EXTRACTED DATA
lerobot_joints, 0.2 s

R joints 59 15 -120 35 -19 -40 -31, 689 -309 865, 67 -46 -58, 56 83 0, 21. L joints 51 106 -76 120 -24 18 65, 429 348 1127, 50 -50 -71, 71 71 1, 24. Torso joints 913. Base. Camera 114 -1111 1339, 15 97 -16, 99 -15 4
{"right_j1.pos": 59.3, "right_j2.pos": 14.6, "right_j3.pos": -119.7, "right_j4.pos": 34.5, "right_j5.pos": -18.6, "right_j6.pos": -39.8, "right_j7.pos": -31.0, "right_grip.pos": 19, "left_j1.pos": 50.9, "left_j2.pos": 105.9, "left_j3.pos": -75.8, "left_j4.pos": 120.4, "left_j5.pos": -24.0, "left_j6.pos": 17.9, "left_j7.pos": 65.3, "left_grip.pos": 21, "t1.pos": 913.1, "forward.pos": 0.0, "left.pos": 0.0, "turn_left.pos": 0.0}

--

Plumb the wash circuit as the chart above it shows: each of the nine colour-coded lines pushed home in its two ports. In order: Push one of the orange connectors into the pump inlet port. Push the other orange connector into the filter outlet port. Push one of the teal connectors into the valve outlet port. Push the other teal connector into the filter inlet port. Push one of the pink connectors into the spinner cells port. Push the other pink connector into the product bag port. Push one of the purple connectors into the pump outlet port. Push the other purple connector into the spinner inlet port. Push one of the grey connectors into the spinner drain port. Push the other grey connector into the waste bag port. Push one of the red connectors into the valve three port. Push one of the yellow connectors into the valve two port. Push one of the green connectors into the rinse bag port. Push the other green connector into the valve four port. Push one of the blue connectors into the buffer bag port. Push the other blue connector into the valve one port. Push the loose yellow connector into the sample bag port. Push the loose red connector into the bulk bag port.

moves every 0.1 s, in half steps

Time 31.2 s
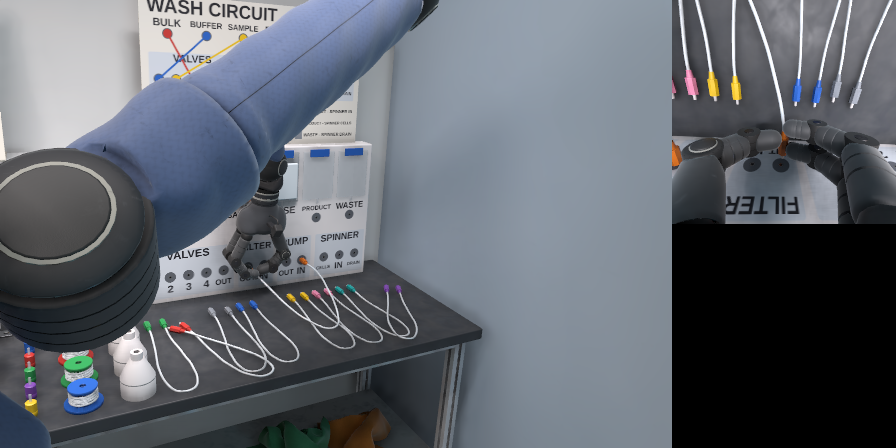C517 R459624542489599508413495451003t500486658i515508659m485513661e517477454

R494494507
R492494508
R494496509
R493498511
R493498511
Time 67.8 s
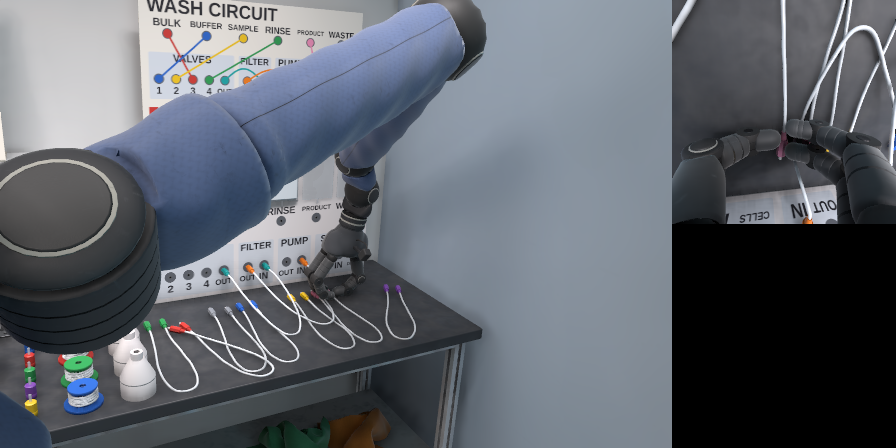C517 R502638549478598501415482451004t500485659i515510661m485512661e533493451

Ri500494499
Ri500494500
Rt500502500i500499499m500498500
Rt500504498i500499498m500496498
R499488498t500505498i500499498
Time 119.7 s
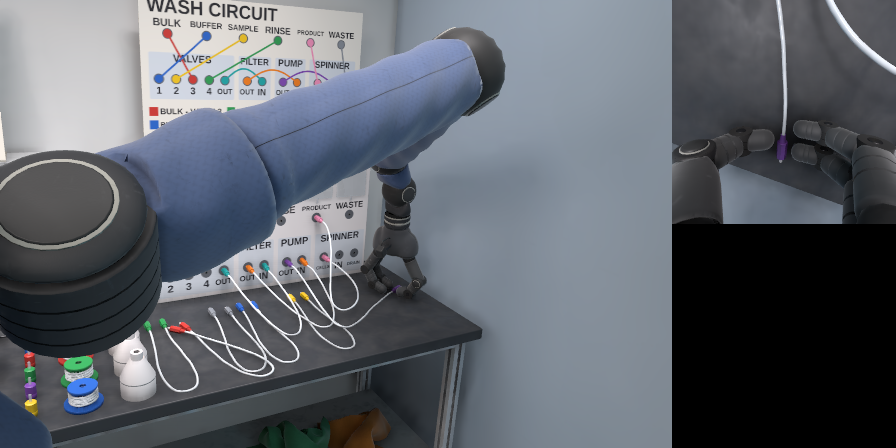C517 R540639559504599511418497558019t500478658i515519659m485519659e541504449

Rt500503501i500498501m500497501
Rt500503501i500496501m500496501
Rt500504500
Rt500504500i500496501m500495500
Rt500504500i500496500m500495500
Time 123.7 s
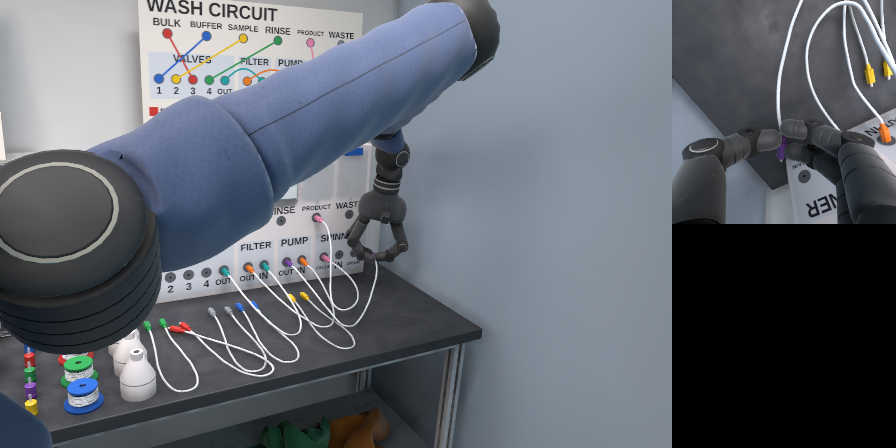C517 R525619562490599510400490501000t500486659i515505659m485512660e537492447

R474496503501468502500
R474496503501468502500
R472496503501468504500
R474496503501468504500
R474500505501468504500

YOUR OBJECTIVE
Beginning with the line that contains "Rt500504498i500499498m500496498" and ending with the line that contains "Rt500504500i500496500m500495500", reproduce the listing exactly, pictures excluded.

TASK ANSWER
Rt500504498i500499498m500496498
R499488498t500505498i500499498
Time 119.7 s
C517 R540639559504599511418497558019t500478658i515519659m485519659e541504449

Rt500503501i500498501m500497501
Rt500503501i500496501m500496501
Rt500504500
Rt500504500i500496501m500495500
Rt500504500i500496500m500495500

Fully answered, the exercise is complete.